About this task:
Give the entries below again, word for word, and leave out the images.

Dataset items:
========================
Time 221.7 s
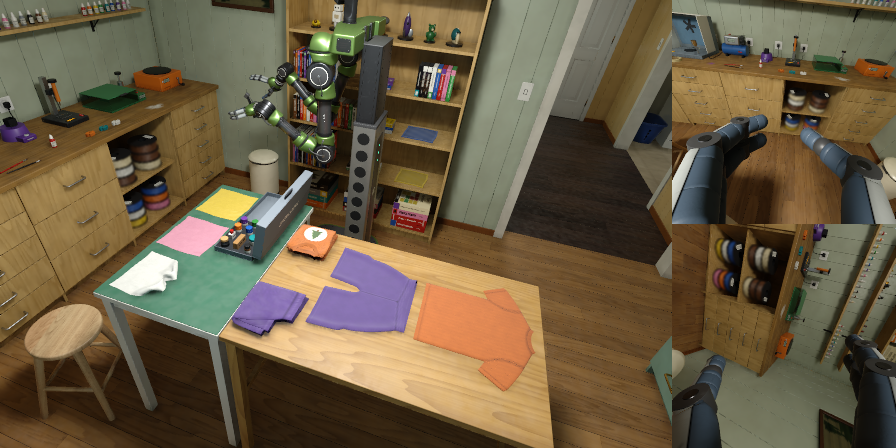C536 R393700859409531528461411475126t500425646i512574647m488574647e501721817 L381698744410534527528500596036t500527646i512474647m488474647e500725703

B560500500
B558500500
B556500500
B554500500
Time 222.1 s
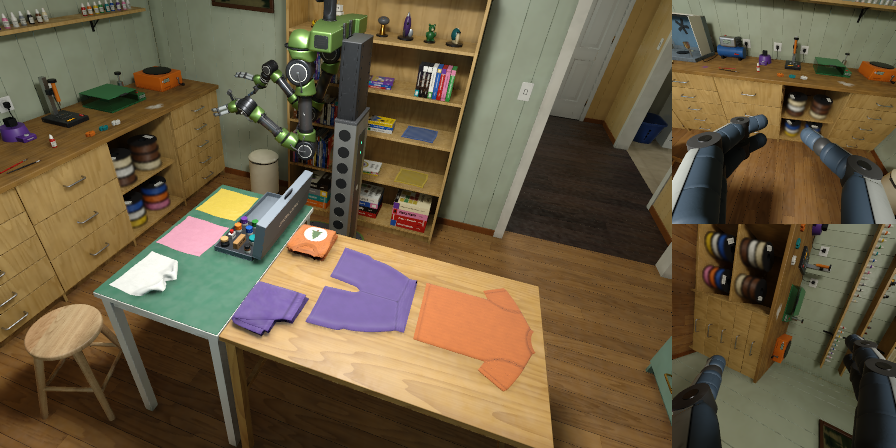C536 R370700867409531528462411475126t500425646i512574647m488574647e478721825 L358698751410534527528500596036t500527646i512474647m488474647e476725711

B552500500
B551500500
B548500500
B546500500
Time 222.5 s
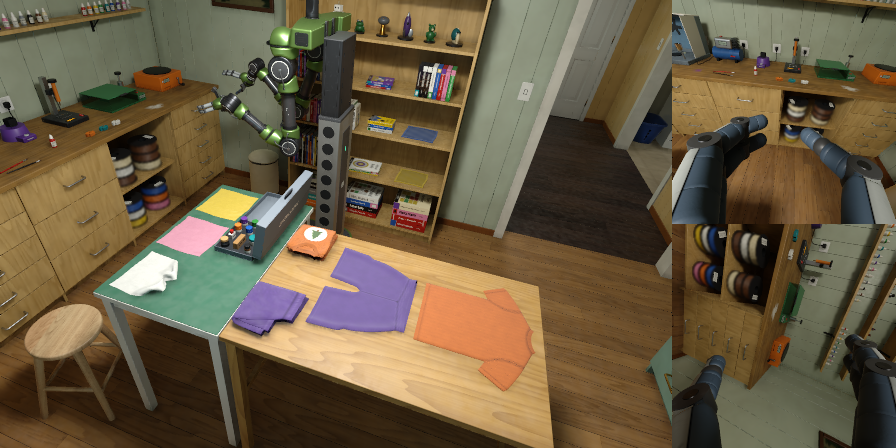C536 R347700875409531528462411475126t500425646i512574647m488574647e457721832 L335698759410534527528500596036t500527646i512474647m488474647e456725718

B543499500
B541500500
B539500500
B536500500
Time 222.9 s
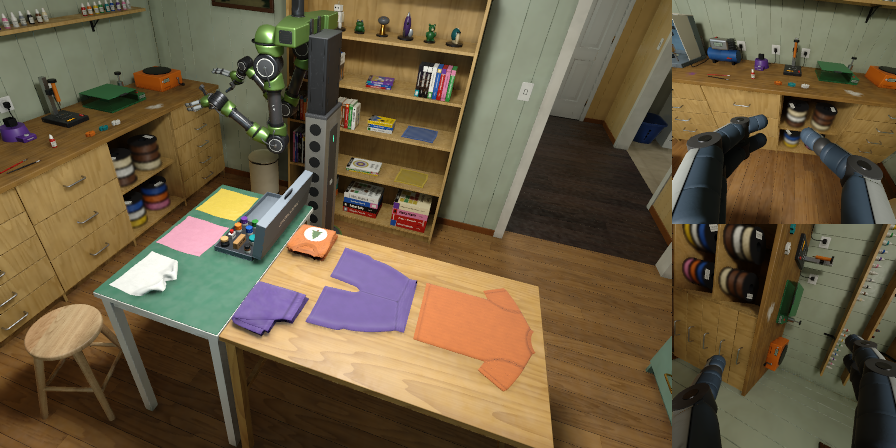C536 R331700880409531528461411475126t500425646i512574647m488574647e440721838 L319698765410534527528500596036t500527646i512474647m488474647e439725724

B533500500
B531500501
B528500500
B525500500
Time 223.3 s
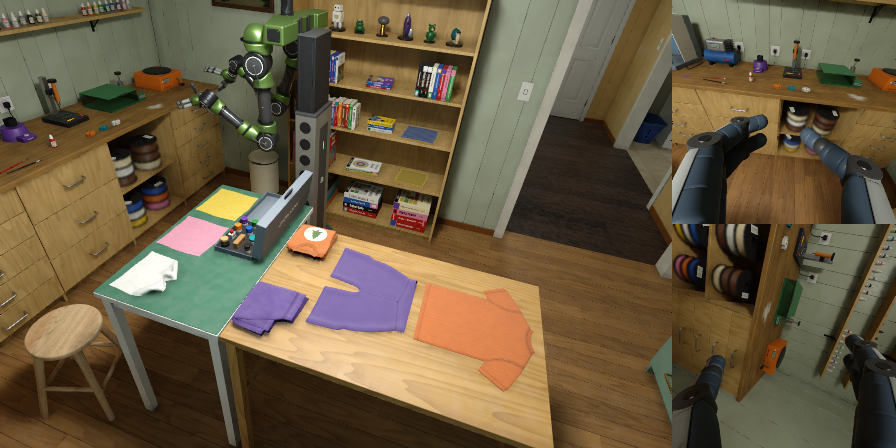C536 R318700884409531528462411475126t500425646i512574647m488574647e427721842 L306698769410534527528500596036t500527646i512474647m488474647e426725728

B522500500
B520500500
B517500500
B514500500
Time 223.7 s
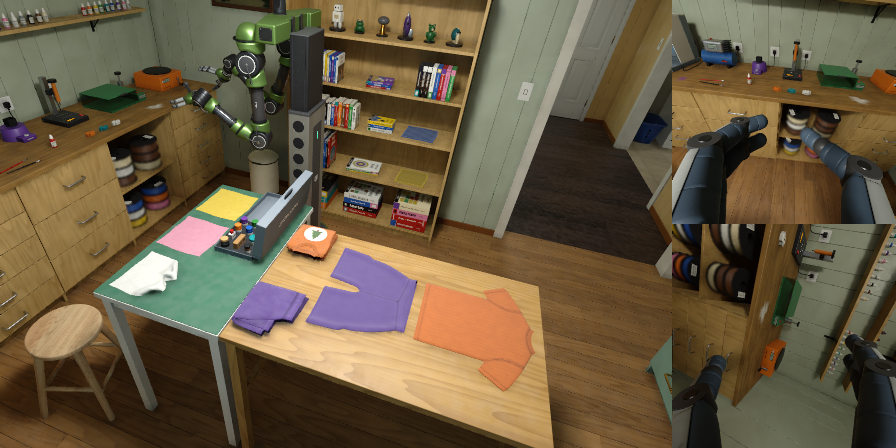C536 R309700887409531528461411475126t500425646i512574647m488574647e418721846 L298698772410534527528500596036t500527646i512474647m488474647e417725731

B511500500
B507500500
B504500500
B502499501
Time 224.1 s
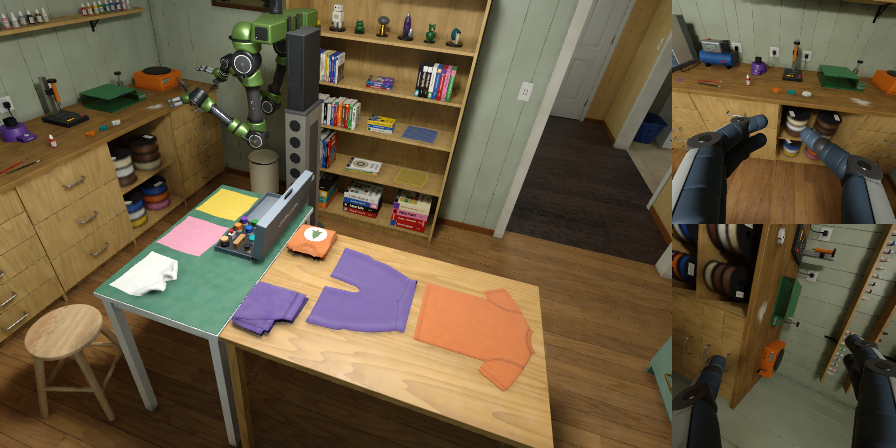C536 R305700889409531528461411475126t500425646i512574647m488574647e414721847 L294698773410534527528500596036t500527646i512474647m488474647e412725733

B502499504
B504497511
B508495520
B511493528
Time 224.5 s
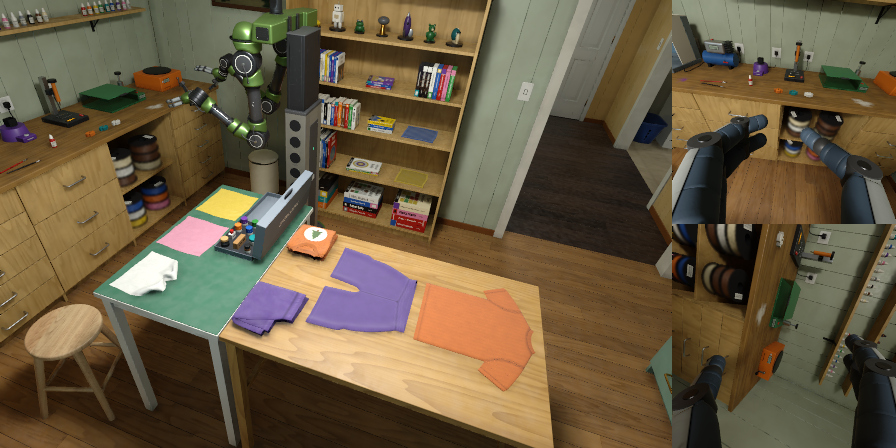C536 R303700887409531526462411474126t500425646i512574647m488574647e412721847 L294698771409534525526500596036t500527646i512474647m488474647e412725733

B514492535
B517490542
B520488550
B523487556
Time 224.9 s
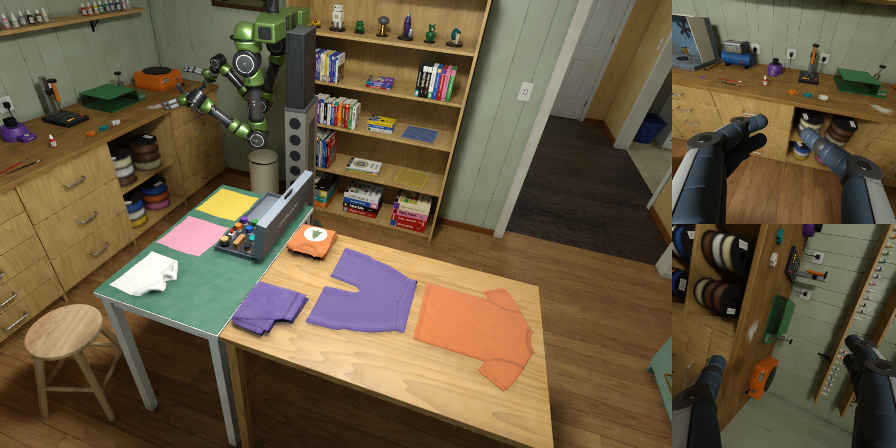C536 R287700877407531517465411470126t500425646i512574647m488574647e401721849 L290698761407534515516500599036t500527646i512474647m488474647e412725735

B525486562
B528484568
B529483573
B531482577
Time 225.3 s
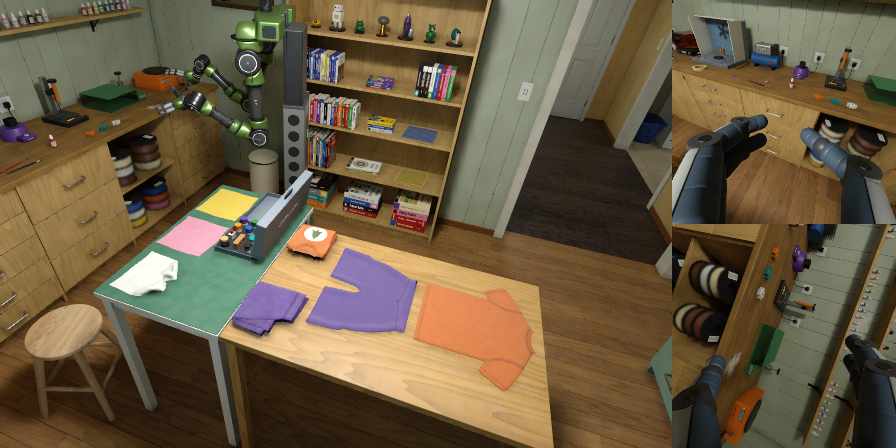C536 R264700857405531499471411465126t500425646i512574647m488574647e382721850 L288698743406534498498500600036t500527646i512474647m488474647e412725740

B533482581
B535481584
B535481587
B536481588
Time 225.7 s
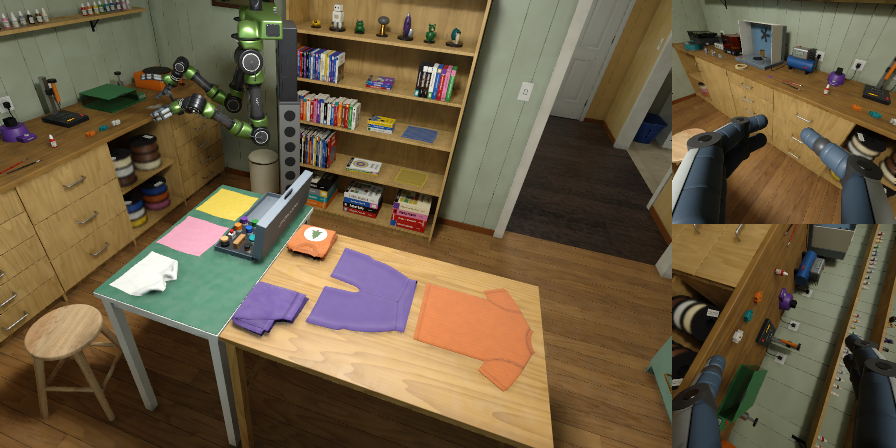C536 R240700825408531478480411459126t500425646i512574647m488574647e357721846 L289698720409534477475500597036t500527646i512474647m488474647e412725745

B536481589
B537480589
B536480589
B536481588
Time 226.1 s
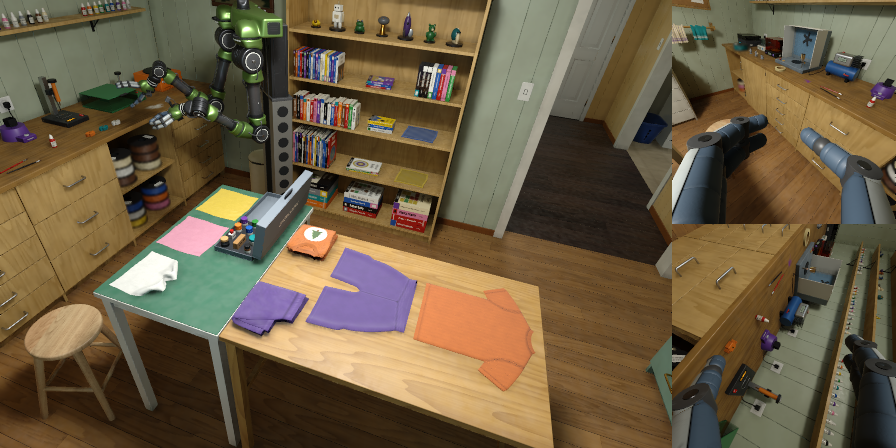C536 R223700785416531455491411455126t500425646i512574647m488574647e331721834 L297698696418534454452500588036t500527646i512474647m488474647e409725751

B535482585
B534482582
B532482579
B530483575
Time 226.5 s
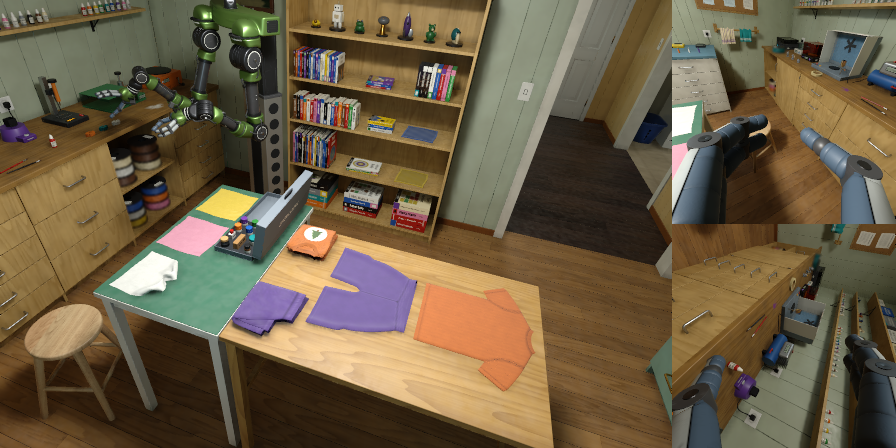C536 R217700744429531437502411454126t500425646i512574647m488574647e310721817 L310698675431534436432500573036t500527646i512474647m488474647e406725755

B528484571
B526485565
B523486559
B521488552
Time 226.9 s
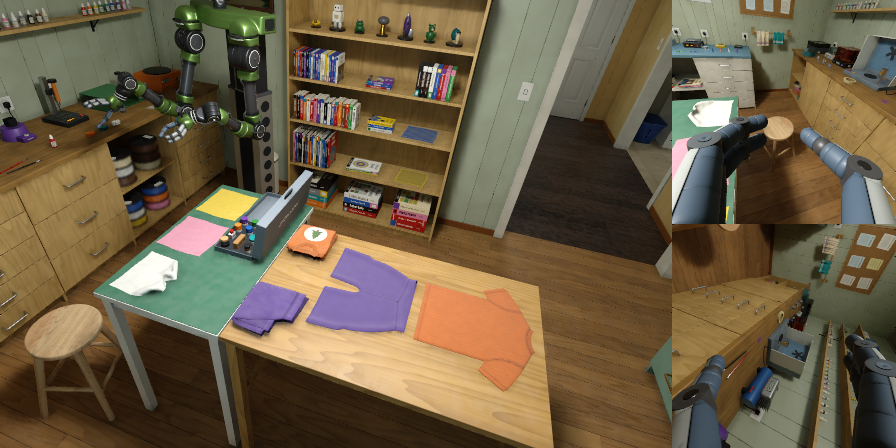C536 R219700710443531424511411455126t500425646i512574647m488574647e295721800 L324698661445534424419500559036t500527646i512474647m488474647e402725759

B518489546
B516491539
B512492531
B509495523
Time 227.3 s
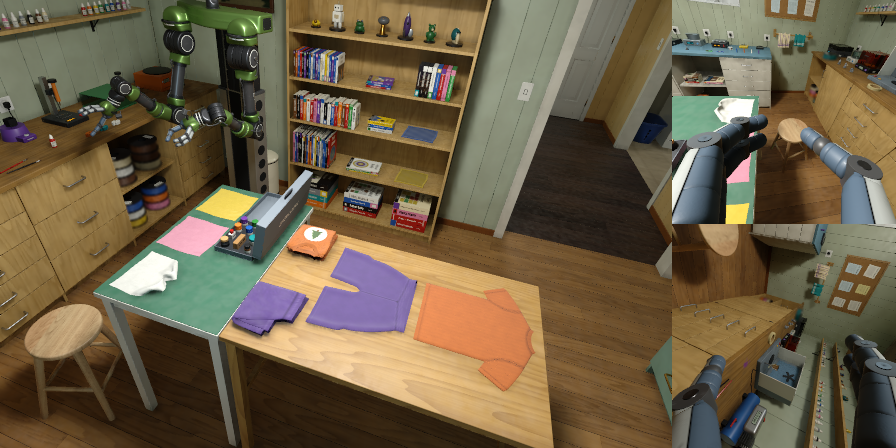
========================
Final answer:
Time 221.7 s
C536 R393700859409531528461411475126t500425646i512574647m488574647e501721817 L381698744410534527528500596036t500527646i512474647m488474647e500725703

B560500500
B558500500
B556500500
B554500500
Time 222.1 s
C536 R370700867409531528462411475126t500425646i512574647m488574647e478721825 L358698751410534527528500596036t500527646i512474647m488474647e476725711

B552500500
B551500500
B548500500
B546500500
Time 222.5 s
C536 R347700875409531528462411475126t500425646i512574647m488574647e457721832 L335698759410534527528500596036t500527646i512474647m488474647e456725718

B543499500
B541500500
B539500500
B536500500
Time 222.9 s
C536 R331700880409531528461411475126t500425646i512574647m488574647e440721838 L319698765410534527528500596036t500527646i512474647m488474647e439725724

B533500500
B531500501
B528500500
B525500500
Time 223.3 s
C536 R318700884409531528462411475126t500425646i512574647m488574647e427721842 L306698769410534527528500596036t500527646i512474647m488474647e426725728

B522500500
B520500500
B517500500
B514500500
Time 223.7 s
C536 R309700887409531528461411475126t500425646i512574647m488574647e418721846 L298698772410534527528500596036t500527646i512474647m488474647e417725731

B511500500
B507500500
B504500500
B502499501
Time 224.1 s
C536 R305700889409531528461411475126t500425646i512574647m488574647e414721847 L294698773410534527528500596036t500527646i512474647m488474647e412725733

B502499504
B504497511
B508495520
B511493528
Time 224.5 s
C536 R303700887409531526462411474126t500425646i512574647m488574647e412721847 L294698771409534525526500596036t500527646i512474647m488474647e412725733

B514492535
B517490542
B520488550
B523487556
Time 224.9 s
C536 R287700877407531517465411470126t500425646i512574647m488574647e401721849 L290698761407534515516500599036t500527646i512474647m488474647e412725735

B525486562
B528484568
B529483573
B531482577
Time 225.3 s
C536 R264700857405531499471411465126t500425646i512574647m488574647e382721850 L288698743406534498498500600036t500527646i512474647m488474647e412725740

B533482581
B535481584
B535481587
B536481588
Time 225.7 s
C536 R240700825408531478480411459126t500425646i512574647m488574647e357721846 L289698720409534477475500597036t500527646i512474647m488474647e412725745

B536481589
B537480589
B536480589
B536481588
Time 226.1 s
C536 R223700785416531455491411455126t500425646i512574647m488574647e331721834 L297698696418534454452500588036t500527646i512474647m488474647e409725751

B535482585
B534482582
B532482579
B530483575
Time 226.5 s
C536 R217700744429531437502411454126t500425646i512574647m488574647e310721817 L310698675431534436432500573036t500527646i512474647m488474647e406725755

B528484571
B526485565
B523486559
B521488552
Time 226.9 s
C536 R219700710443531424511411455126t500425646i512574647m488574647e295721800 L324698661445534424419500559036t500527646i512474647m488474647e402725759

B518489546
B516491539
B512492531
B509495523
Time 227.3 s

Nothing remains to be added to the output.